On the nature of ion‐stabilized cytosine pairs in DNA i‐motifs: The importance of charge transfer processes

Recent experimental results indicate that the stability of non‐Watson‐Crick DNA i‐motif structures can be influenced by the presence of various metal cations. Whereas Au+, Cu+, and Ag+ are stabilizing agents, alkali metal ions like Na+ or Li+ are known to destabilize the i‐motif. In terms of reduced ion‐cytosine complexes, we rationalize the experimental observations with the help of standard and conceptual density functional theory (DFT) calculations. Our results highlight the importance of coordinating electrostatic bonds with partially covalent character for the stability of the ion‐cytosine complex.
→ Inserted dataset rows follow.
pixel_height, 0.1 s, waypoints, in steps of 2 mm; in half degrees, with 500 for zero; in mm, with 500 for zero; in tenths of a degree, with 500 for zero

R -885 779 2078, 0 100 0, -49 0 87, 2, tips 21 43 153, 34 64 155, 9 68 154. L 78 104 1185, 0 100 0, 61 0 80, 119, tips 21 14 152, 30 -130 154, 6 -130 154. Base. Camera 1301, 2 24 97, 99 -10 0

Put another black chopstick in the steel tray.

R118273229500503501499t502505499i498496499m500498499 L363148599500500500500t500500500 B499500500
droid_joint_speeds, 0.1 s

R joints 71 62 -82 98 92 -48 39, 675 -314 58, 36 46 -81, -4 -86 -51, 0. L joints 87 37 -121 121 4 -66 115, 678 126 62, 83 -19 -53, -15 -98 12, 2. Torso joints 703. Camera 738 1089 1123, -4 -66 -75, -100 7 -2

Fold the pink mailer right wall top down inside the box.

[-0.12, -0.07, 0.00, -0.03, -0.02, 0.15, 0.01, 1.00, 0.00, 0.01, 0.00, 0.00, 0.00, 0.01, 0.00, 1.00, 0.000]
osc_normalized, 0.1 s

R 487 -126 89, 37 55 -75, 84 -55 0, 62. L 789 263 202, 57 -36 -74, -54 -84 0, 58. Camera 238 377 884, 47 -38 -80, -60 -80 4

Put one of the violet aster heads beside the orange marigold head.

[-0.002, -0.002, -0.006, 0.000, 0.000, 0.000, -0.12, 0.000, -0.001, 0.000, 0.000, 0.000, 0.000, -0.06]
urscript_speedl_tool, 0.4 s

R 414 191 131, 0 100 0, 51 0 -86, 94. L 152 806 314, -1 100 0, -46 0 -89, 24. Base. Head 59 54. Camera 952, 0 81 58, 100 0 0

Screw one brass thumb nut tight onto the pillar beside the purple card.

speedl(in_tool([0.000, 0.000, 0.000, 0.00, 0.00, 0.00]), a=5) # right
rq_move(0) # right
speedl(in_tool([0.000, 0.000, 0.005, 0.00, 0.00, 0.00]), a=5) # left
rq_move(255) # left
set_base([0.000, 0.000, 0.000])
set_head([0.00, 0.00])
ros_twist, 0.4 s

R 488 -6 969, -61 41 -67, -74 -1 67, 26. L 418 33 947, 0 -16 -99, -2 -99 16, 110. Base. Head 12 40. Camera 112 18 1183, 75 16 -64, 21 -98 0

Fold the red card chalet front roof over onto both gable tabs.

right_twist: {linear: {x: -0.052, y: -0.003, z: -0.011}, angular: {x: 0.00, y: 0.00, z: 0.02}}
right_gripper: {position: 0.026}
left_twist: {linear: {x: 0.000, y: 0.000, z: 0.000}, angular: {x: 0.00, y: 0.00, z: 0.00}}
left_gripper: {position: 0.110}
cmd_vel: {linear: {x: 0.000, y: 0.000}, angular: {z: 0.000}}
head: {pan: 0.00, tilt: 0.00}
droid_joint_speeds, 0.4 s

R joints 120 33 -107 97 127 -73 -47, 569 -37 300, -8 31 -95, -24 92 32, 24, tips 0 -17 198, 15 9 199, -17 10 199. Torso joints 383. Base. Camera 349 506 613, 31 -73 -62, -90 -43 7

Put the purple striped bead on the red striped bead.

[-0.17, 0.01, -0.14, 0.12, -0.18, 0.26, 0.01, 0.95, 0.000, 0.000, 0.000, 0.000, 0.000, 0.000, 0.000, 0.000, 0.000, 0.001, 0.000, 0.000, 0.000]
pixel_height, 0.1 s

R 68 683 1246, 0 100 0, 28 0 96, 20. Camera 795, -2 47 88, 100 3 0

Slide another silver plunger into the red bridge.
The occurrence of these bonds can be mainly attributed to charge transfer processes between two cytosines and the transition metal ions, which can be either explained by frontier molecular orbital theory in combination with a bond critical point analysis, or by the concept of chemical reactivity indices within a conceptual DFT approach. The results of our calculations establish a consistent theoretical framework to understand the experimentally observed behavior, and are also important in order to achieve more detailed insights into nucleobase pairing mechanisms in general. The manuscript reports computational results concerning the molecular properties of cation‐stabilized cytosine pairs in DNA i‐motifs. The stability of modified i‐motif structures was recently discussed in the context of oncogenesis and modern drug development in cancer research. The outcomes of density functional theory calculations provide physical explanations for stable DNA i‐motifs including transition metal cations in contrast to unstable alkali metal ion complexes, also observed in previous experimental studies.